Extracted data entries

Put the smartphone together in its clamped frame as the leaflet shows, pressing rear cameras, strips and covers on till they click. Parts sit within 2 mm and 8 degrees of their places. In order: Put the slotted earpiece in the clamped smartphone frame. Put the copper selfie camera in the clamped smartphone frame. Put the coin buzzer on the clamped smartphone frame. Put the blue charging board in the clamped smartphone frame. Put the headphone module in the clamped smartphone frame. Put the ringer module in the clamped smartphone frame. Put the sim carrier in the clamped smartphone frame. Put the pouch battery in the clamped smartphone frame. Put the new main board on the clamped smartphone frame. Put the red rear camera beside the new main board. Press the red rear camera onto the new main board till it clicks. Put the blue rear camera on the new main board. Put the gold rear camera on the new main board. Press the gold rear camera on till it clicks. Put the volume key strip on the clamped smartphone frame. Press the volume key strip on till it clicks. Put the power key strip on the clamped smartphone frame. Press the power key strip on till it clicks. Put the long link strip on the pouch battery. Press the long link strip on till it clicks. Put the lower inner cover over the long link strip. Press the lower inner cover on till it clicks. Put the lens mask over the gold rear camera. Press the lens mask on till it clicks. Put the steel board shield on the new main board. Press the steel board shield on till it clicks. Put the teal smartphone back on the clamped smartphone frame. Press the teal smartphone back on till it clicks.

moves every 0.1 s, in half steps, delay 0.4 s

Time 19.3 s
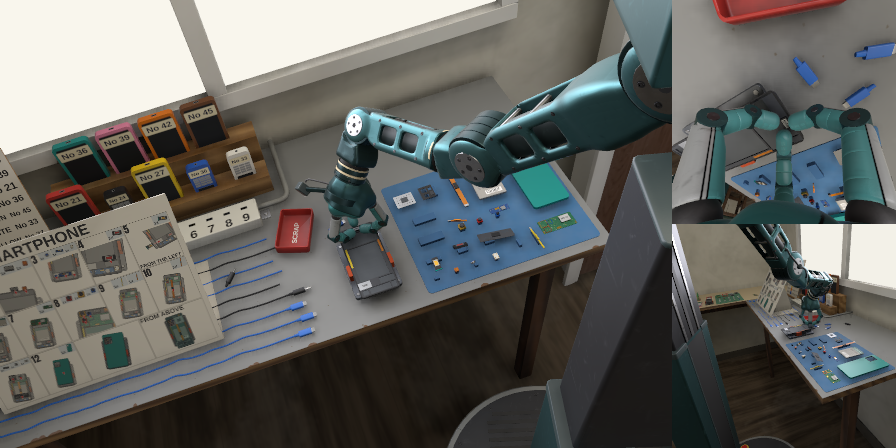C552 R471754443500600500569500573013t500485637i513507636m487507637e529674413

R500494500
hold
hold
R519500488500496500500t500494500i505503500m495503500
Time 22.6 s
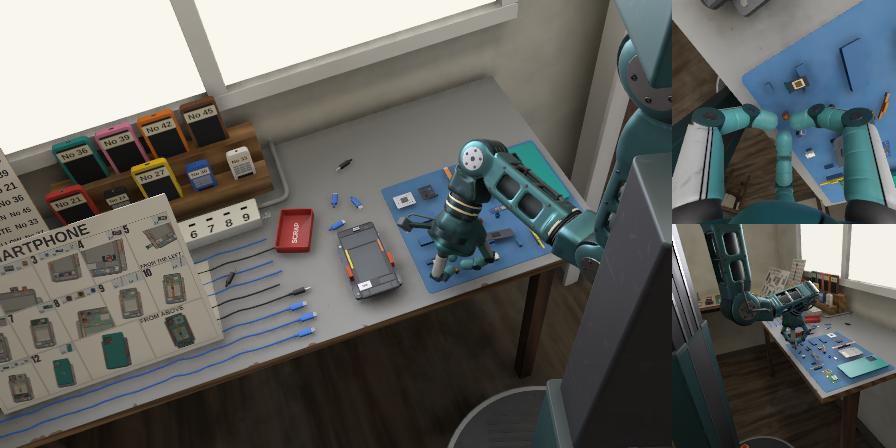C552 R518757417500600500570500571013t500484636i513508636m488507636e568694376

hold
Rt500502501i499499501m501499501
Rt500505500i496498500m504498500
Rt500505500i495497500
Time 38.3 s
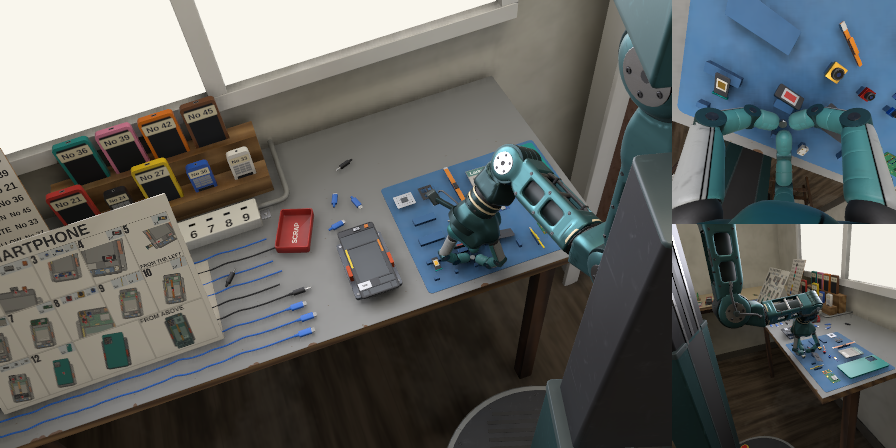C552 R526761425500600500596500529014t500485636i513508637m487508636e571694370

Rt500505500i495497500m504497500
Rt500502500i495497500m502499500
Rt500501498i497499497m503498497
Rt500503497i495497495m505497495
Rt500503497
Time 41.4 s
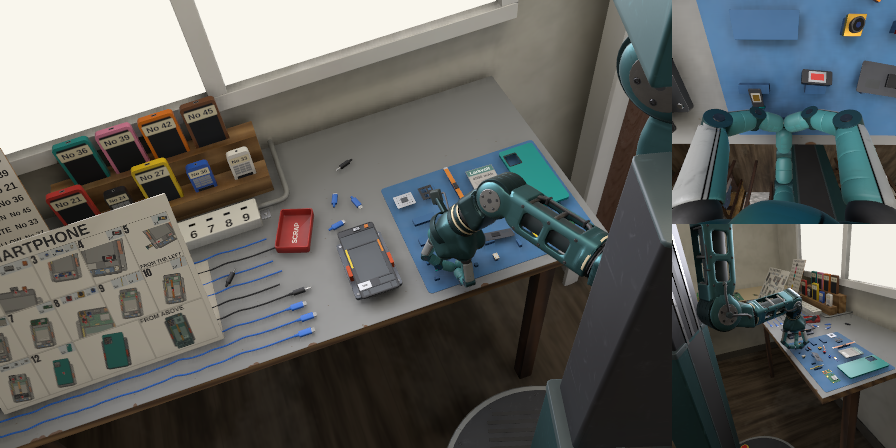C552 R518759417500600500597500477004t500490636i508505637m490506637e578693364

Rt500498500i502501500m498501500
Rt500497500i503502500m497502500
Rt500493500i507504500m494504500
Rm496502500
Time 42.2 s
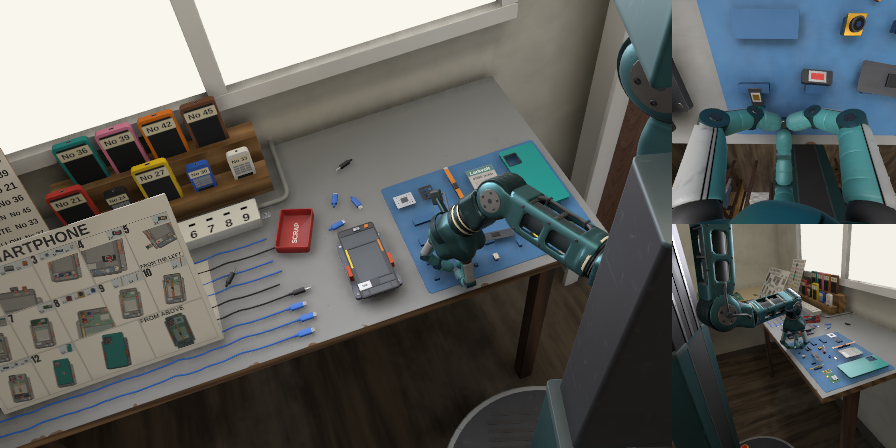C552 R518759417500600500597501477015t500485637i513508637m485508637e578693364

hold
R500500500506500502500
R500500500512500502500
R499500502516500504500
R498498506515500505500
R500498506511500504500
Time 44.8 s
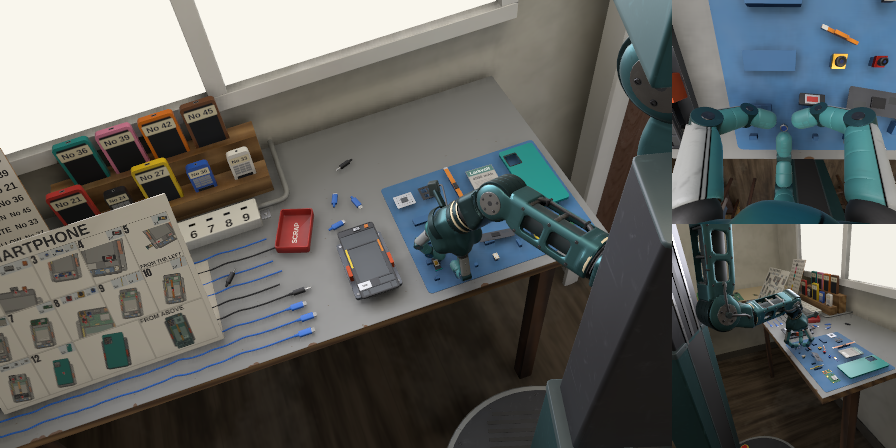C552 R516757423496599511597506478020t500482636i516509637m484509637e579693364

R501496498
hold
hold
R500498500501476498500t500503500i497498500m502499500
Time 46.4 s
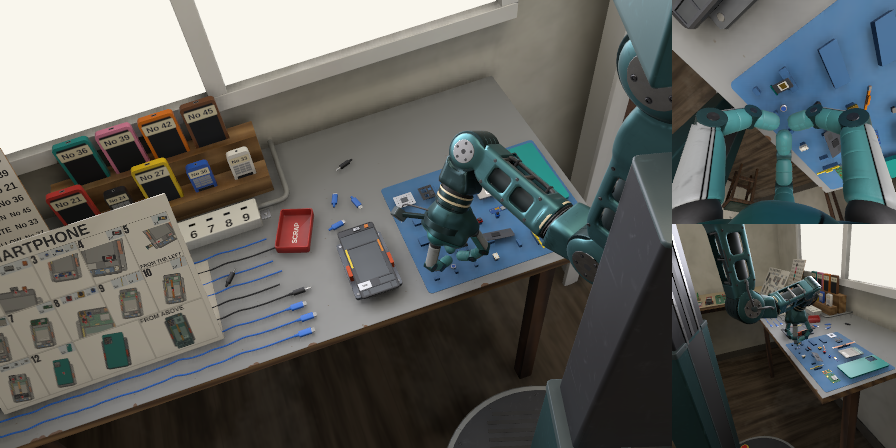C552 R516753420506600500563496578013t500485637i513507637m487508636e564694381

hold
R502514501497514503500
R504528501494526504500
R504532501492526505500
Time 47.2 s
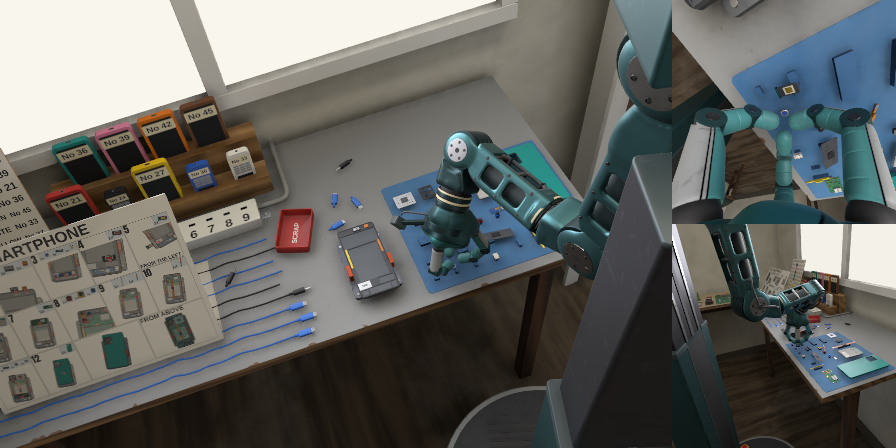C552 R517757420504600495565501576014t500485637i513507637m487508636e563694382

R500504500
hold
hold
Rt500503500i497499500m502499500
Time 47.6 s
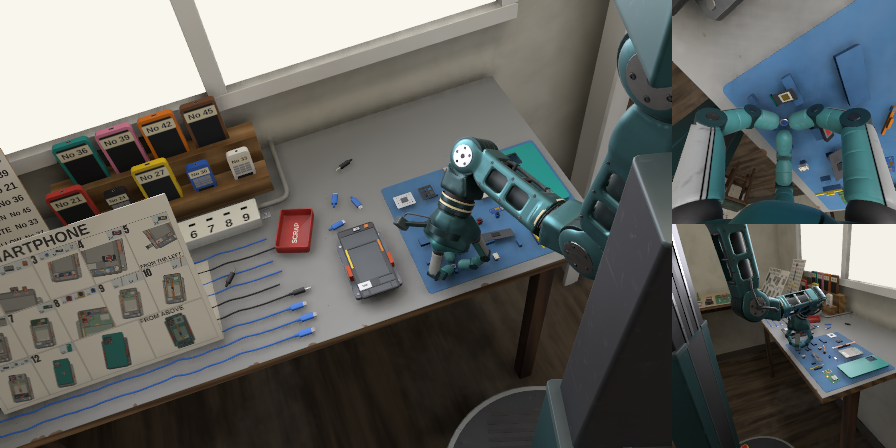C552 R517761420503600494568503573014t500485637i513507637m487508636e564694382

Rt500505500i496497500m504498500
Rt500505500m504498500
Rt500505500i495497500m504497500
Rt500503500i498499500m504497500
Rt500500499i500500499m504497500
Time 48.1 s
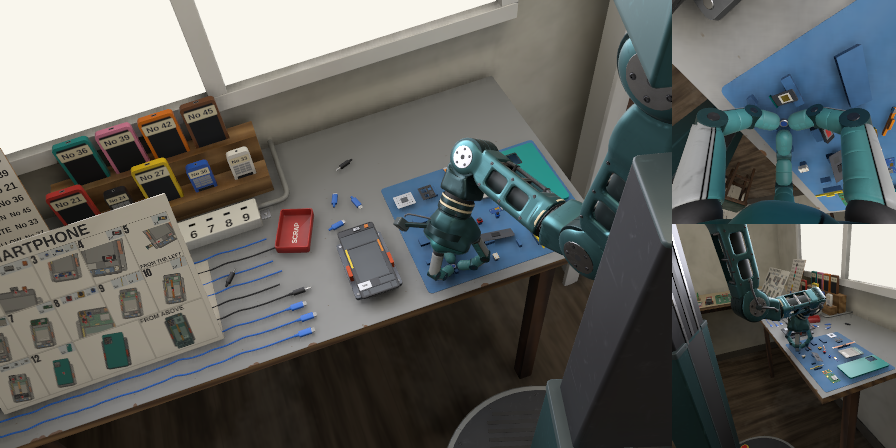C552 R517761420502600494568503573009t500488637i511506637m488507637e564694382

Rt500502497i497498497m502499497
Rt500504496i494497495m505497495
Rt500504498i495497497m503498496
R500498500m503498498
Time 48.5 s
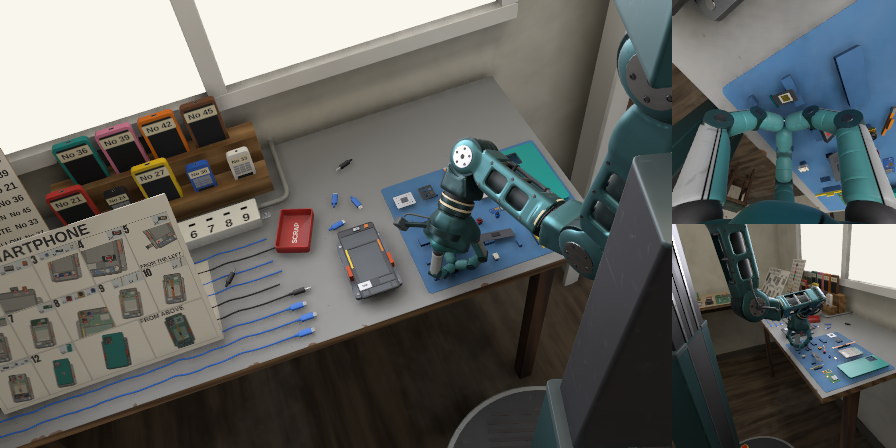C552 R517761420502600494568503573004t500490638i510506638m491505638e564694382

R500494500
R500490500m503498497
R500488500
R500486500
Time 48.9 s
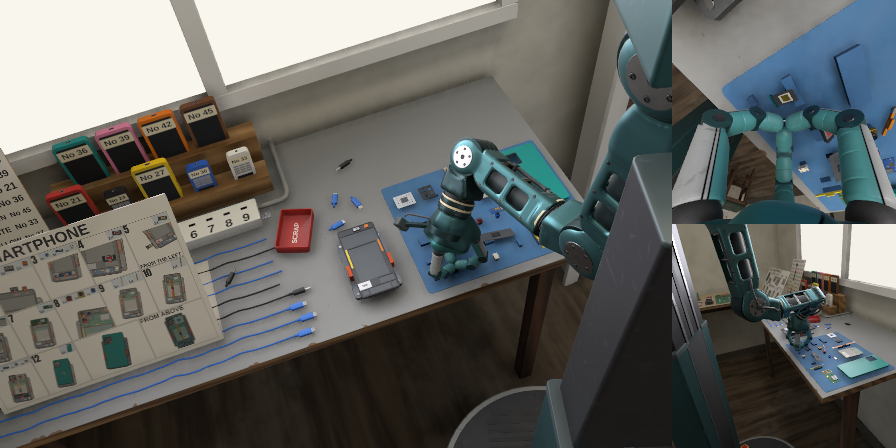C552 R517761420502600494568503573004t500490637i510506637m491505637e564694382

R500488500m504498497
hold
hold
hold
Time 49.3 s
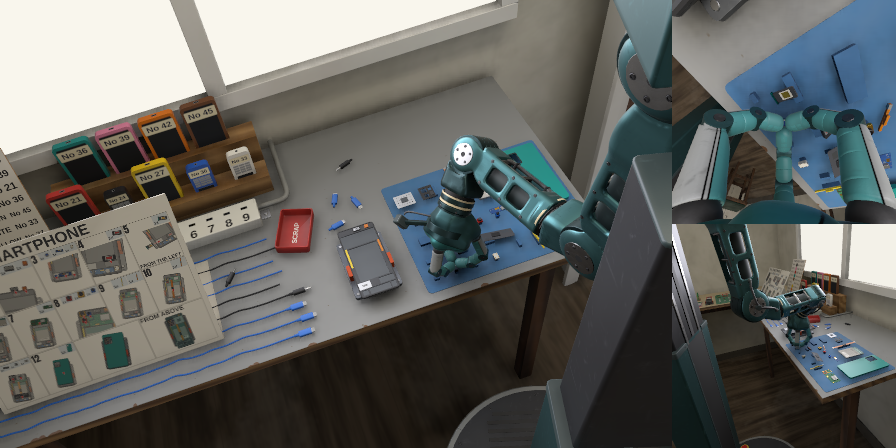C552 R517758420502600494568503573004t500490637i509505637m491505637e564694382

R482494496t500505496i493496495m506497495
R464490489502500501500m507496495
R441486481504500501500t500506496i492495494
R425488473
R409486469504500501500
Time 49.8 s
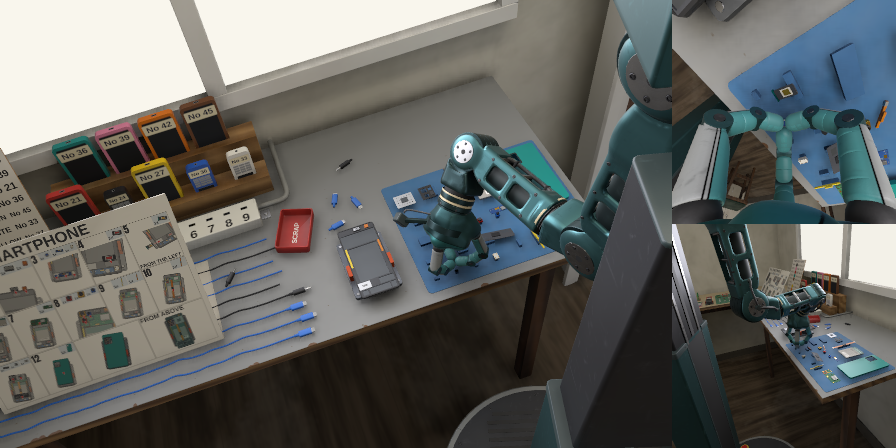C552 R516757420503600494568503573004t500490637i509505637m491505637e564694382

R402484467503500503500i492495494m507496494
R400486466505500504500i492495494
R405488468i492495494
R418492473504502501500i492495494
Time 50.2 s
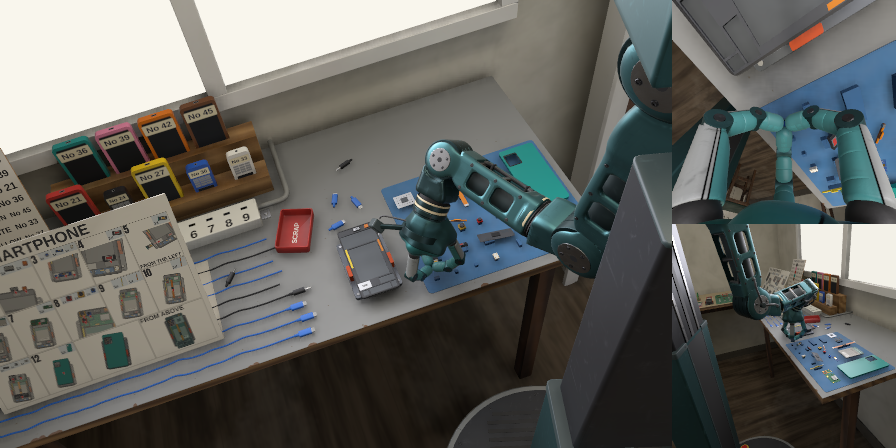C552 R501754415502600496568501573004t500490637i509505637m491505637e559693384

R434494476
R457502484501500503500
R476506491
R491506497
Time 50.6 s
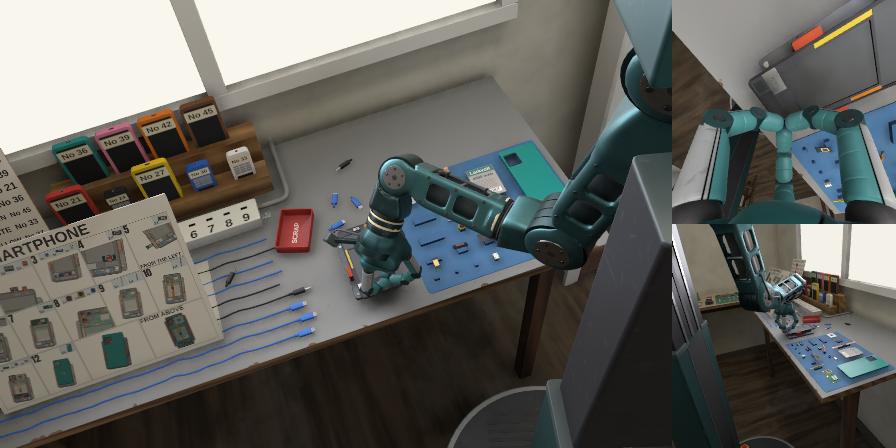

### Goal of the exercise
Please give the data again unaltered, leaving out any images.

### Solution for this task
Put the smartphone together in its clamped frame as the leaflet shows, pressing rear cameras, strips and covers on till they click. Parts sit within 2 mm and 8 degrees of their places. In order: Put the slotted earpiece in the clamped smartphone frame. Put the copper selfie camera in the clamped smartphone frame. Put the coin buzzer on the clamped smartphone frame. Put the blue charging board in the clamped smartphone frame. Put the headphone module in the clamped smartphone frame. Put the ringer module in the clamped smartphone frame. Put the sim carrier in the clamped smartphone frame. Put the pouch battery in the clamped smartphone frame. Put the new main board on the clamped smartphone frame. Put the red rear camera beside the new main board. Press the red rear camera onto the new main board till it clicks. Put the blue rear camera on the new main board. Put the gold rear camera on the new main board. Press the gold rear camera on till it clicks. Put the volume key strip on the clamped smartphone frame. Press the volume key strip on till it clicks. Put the power key strip on the clamped smartphone frame. Press the power key strip on till it clicks. Put the long link strip on the pouch battery. Press the long link strip on till it clicks. Put the lower inner cover over the long link strip. Press the lower inner cover on till it clicks. Put the lens mask over the gold rear camera. Press the lens mask on till it clicks. Put the steel board shield on the new main board. Press the steel board shield on till it clicks. Put the teal smartphone back on the clamped smartphone frame. Press the teal smartphone back on till it clicks.

moves every 0.1 s, in half steps, delay 0.4 s

Time 19.3 s
C552 R471754443500600500569500573013t500485637i513507636m487507637e529674413

R500494500
hold
hold
R519500488500496500500t500494500i505503500m495503500
Time 22.6 s
C552 R518757417500600500570500571013t500484636i513508636m488507636e568694376

hold
Rt500502501i499499501m501499501
Rt500505500i496498500m504498500
Rt500505500i495497500
Time 38.3 s
C552 R526761425500600500596500529014t500485636i513508637m487508636e571694370

Rt500505500i495497500m504497500
Rt500502500i495497500m502499500
Rt500501498i497499497m503498497
Rt500503497i495497495m505497495
Rt500503497
Time 41.4 s
C552 R518759417500600500597500477004t500490636i508505637m490506637e578693364

Rt500498500i502501500m498501500
Rt500497500i503502500m497502500
Rt500493500i507504500m494504500
Rm496502500
Time 42.2 s
C552 R518759417500600500597501477015t500485637i513508637m485508637e578693364

hold
R500500500506500502500
R500500500512500502500
R499500502516500504500
R498498506515500505500
R500498506511500504500
Time 44.8 s
C552 R516757423496599511597506478020t500482636i516509637m484509637e579693364

R501496498
hold
hold
R500498500501476498500t500503500i497498500m502499500
Time 46.4 s
C552 R516753420506600500563496578013t500485637i513507637m487508636e564694381

hold
R502514501497514503500
R504528501494526504500
R504532501492526505500
Time 47.2 s
C552 R517757420504600495565501576014t500485637i513507637m487508636e563694382

R500504500
hold
hold
Rt500503500i497499500m502499500
Time 47.6 s
C552 R517761420503600494568503573014t500485637i513507637m487508636e564694382

Rt500505500i496497500m504498500
Rt500505500m504498500
Rt500505500i495497500m504497500
Rt500503500i498499500m504497500
Rt500500499i500500499m504497500
Time 48.1 s
C552 R517761420502600494568503573009t500488637i511506637m488507637e564694382

Rt500502497i497498497m502499497
Rt500504496i494497495m505497495
Rt500504498i495497497m503498496
R500498500m503498498
Time 48.5 s
C552 R517761420502600494568503573004t500490638i510506638m491505638e564694382

R500494500
R500490500m503498497
R500488500
R500486500
Time 48.9 s
C552 R517761420502600494568503573004t500490637i510506637m491505637e564694382

R500488500m504498497
hold
hold
hold
Time 49.3 s
C552 R517758420502600494568503573004t500490637i509505637m491505637e564694382

R482494496t500505496i493496495m506497495
R464490489502500501500m507496495
R441486481504500501500t500506496i492495494
R425488473
R409486469504500501500
Time 49.8 s
C552 R516757420503600494568503573004t500490637i509505637m491505637e564694382

R402484467503500503500i492495494m507496494
R400486466505500504500i492495494
R405488468i492495494
R418492473504502501500i492495494
Time 50.2 s
C552 R501754415502600496568501573004t500490637i509505637m491505637e559693384

R434494476
R457502484501500503500
R476506491
R491506497
Time 50.6 s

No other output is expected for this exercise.